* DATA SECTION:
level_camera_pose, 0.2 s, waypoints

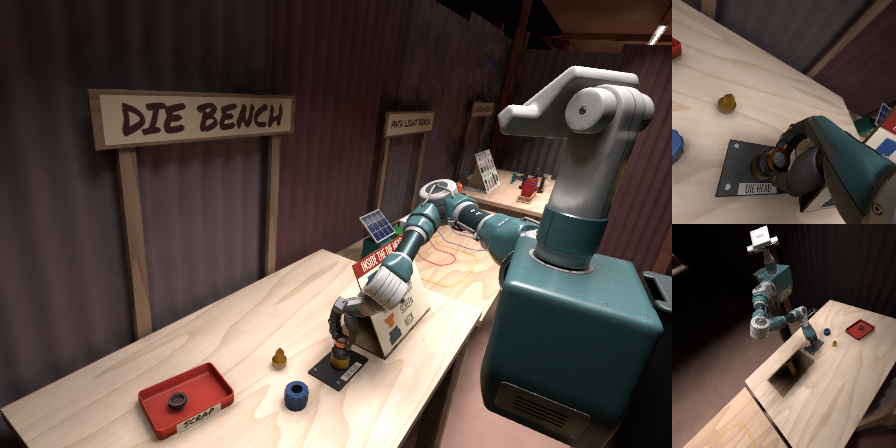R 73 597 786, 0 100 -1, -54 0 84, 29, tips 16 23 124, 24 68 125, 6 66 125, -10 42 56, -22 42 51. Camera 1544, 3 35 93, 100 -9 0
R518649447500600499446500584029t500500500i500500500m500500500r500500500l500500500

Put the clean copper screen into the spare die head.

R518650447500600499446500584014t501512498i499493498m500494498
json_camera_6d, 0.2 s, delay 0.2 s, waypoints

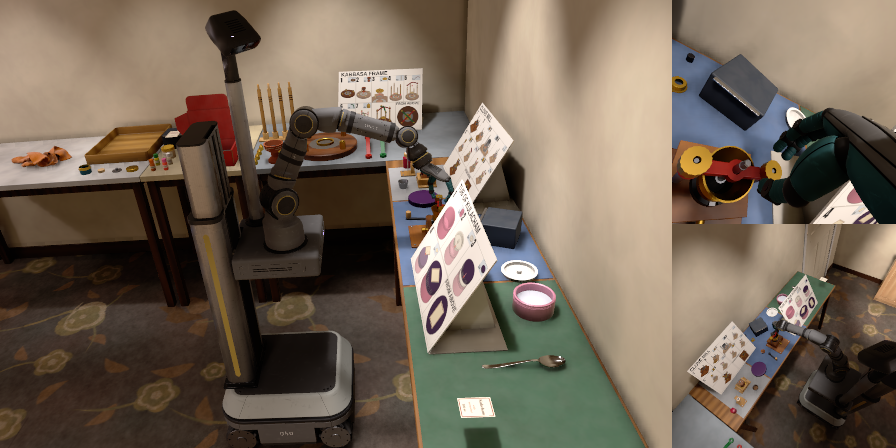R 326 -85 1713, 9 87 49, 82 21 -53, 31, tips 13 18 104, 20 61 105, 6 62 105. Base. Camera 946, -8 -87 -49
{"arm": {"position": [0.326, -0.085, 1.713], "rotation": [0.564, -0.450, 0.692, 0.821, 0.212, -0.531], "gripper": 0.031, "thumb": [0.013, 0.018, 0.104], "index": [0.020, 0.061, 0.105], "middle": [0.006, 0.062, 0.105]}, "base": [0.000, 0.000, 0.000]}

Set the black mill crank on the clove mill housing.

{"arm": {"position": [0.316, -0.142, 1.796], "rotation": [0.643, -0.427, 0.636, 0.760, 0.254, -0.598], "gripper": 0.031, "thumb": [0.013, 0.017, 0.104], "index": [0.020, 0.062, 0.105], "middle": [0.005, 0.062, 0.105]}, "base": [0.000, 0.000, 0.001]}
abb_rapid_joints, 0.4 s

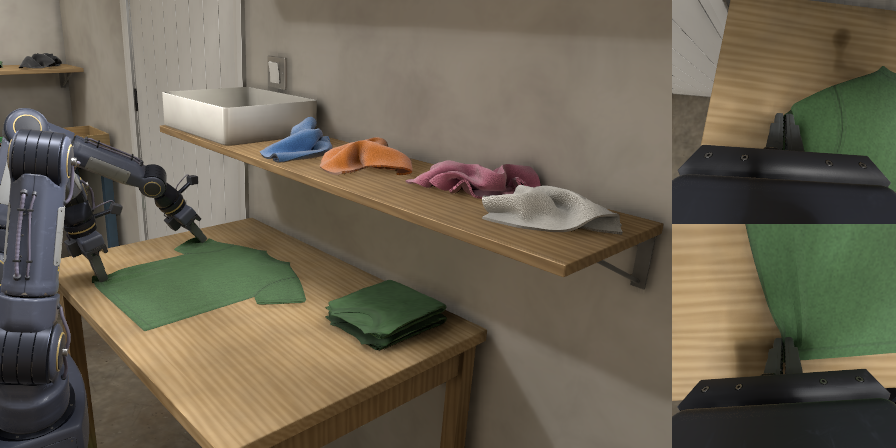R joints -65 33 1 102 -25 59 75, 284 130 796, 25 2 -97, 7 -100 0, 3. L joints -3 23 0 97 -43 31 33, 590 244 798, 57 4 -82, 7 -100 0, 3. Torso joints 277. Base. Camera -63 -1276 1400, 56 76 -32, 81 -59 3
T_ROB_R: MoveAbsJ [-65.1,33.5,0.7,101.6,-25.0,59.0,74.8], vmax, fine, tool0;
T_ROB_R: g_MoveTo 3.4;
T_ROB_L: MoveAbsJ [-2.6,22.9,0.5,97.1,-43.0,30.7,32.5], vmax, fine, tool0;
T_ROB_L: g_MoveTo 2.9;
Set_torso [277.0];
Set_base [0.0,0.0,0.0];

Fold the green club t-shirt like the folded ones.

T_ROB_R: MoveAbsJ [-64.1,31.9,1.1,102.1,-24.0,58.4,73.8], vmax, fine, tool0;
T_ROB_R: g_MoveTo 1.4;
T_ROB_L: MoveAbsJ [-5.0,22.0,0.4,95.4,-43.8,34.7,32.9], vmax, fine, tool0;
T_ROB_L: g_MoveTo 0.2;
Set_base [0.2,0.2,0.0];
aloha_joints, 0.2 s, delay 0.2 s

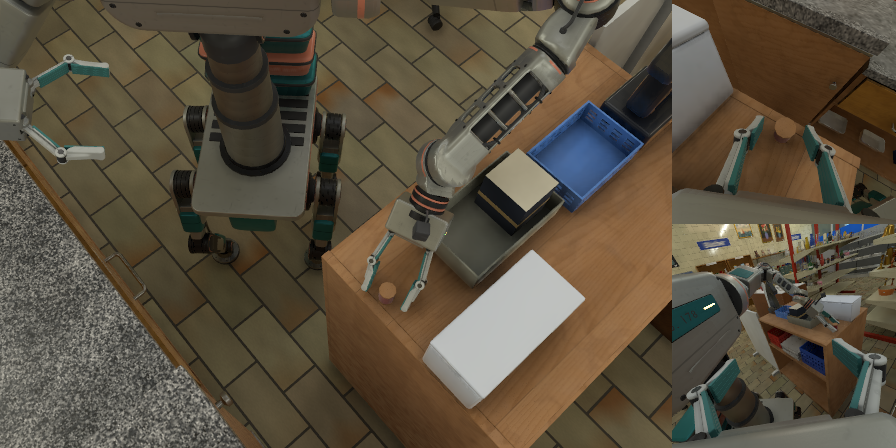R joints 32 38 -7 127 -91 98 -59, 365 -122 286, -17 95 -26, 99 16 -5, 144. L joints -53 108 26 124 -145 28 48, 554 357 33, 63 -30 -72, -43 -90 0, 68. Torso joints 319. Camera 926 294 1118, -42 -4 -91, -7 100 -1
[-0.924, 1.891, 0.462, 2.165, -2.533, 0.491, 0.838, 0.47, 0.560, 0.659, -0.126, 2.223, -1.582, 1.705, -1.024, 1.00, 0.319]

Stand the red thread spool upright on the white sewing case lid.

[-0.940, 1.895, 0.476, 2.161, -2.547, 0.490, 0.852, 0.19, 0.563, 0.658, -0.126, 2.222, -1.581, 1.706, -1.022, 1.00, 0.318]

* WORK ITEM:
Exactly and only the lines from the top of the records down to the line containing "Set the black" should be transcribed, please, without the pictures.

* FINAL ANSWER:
level_camera_pose, 0.2 s, waypoints

R 73 597 786, 0 100 -1, -54 0 84, 29, tips 16 23 124, 24 68 125, 6 66 125, -10 42 56, -22 42 51. Camera 1544, 3 35 93, 100 -9 0
R518649447500600499446500584029t500500500i500500500m500500500r500500500l500500500

Put the clean copper screen into the spare die head.

R518650447500600499446500584014t501512498i499493498m500494498
json_camera_6d, 0.2 s, delay 0.2 s, waypoints

R 326 -85 1713, 9 87 49, 82 21 -53, 31, tips 13 18 104, 20 61 105, 6 62 105. Base. Camera 946, -8 -87 -49
{"arm": {"position": [0.326, -0.085, 1.713], "rotation": [0.564, -0.450, 0.692, 0.821, 0.212, -0.531], "gripper": 0.031, "thumb": [0.013, 0.018, 0.104], "index": [0.020, 0.061, 0.105], "middle": [0.006, 0.062, 0.105]}, "base": [0.000, 0.000, 0.000]}

Set the black mill crank on the clove mill housing.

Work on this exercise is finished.